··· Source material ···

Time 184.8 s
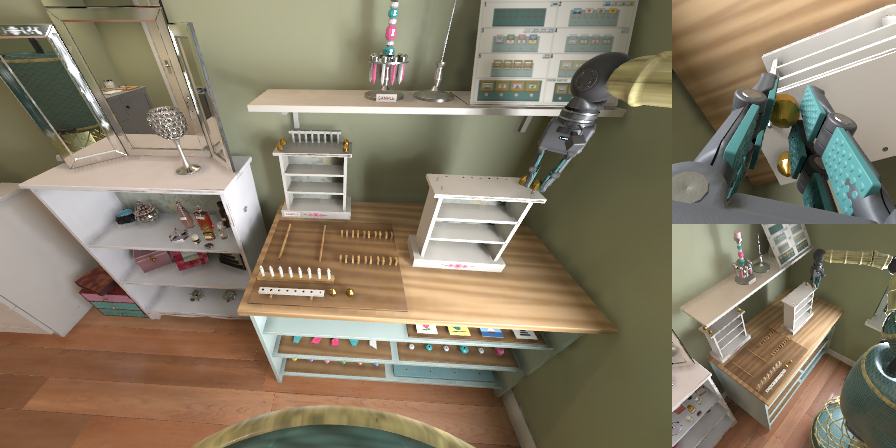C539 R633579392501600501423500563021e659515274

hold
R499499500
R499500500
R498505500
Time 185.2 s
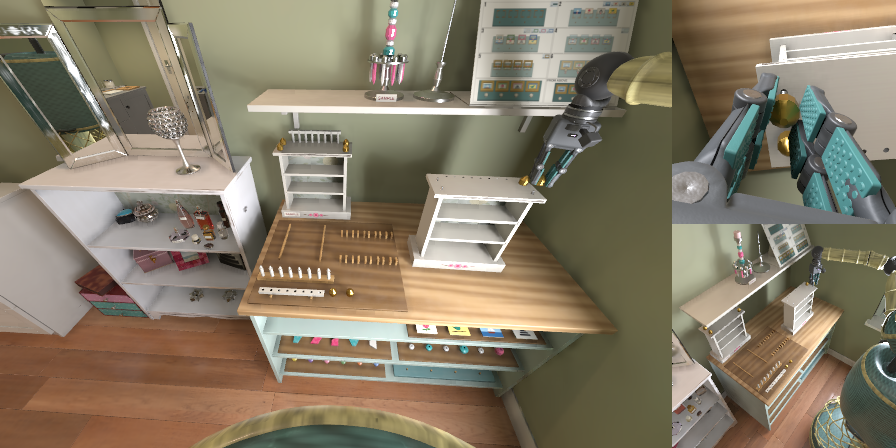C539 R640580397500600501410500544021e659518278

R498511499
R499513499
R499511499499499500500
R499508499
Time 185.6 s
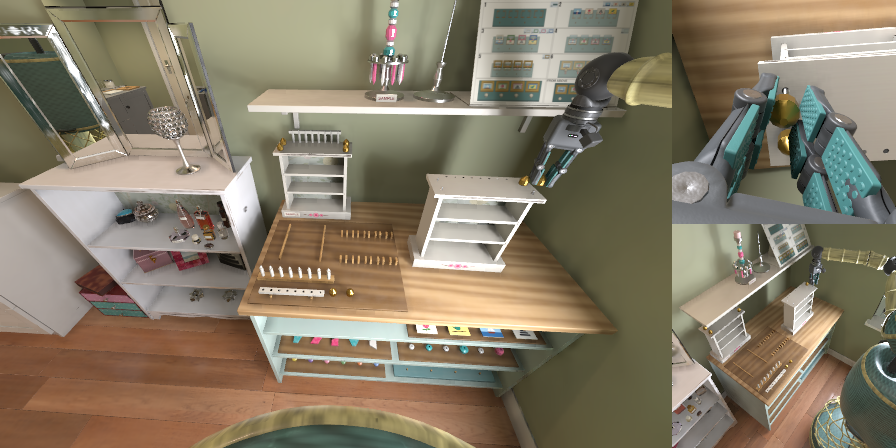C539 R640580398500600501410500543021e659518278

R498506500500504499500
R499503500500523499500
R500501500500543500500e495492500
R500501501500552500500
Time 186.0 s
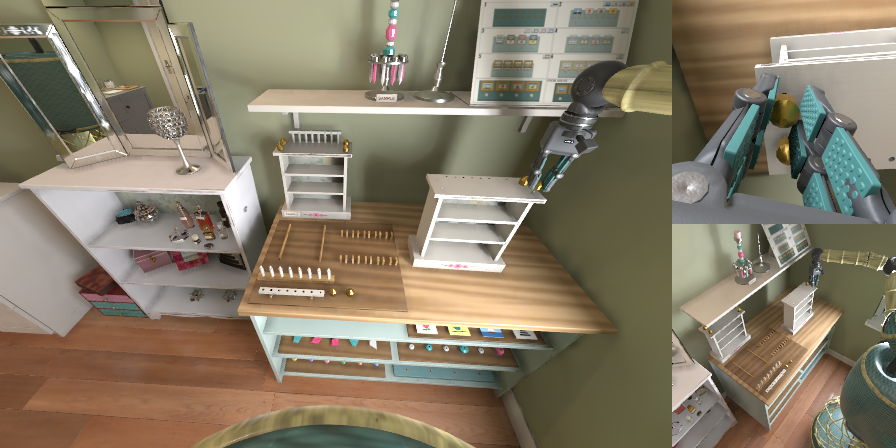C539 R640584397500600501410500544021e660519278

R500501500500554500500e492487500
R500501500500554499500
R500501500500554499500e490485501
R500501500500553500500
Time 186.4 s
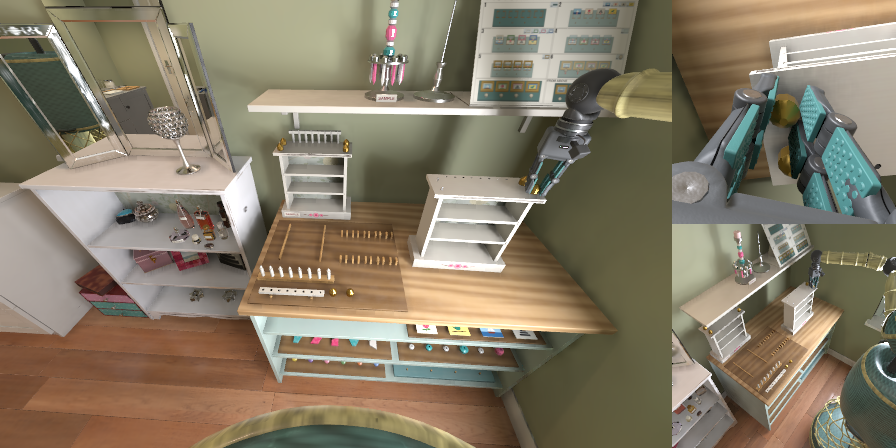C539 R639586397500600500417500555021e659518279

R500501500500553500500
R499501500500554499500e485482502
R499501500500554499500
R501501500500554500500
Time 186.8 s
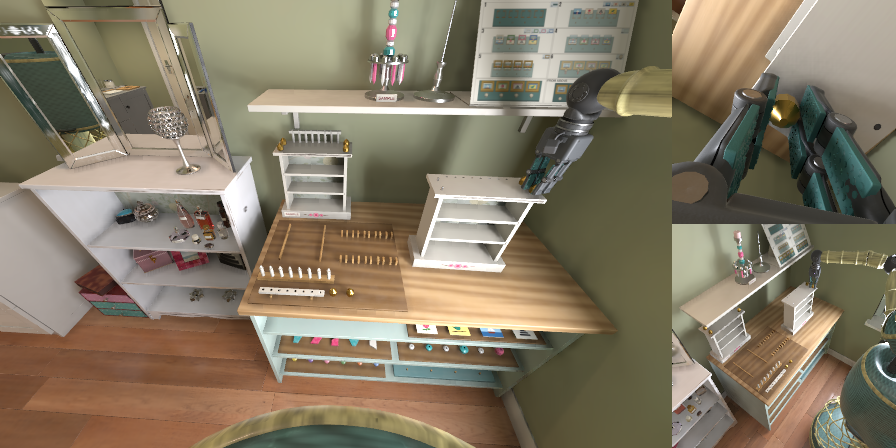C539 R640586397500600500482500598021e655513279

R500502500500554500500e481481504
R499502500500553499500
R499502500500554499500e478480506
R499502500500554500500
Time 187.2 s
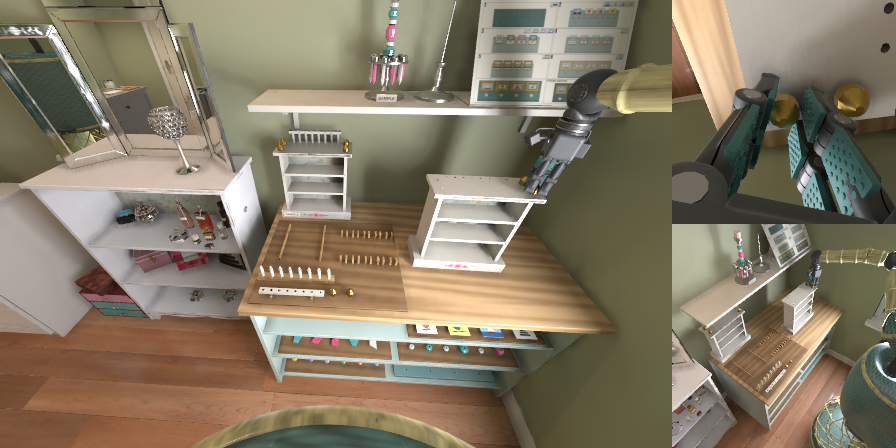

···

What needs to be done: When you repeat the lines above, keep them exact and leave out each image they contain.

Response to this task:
Time 184.8 s
C539 R633579392501600501423500563021e659515274

hold
R499499500
R499500500
R498505500
Time 185.2 s
C539 R640580397500600501410500544021e659518278

R498511499
R499513499
R499511499499499500500
R499508499
Time 185.6 s
C539 R640580398500600501410500543021e659518278

R498506500500504499500
R499503500500523499500
R500501500500543500500e495492500
R500501501500552500500
Time 186.0 s
C539 R640584397500600501410500544021e660519278

R500501500500554500500e492487500
R500501500500554499500
R500501500500554499500e490485501
R500501500500553500500
Time 186.4 s
C539 R639586397500600500417500555021e659518279

R500501500500553500500
R499501500500554499500e485482502
R499501500500554499500
R501501500500554500500
Time 186.8 s
C539 R640586397500600500482500598021e655513279

R500502500500554500500e481481504
R499502500500553499500
R499502500500554499500e478480506
R499502500500554500500
Time 187.2 s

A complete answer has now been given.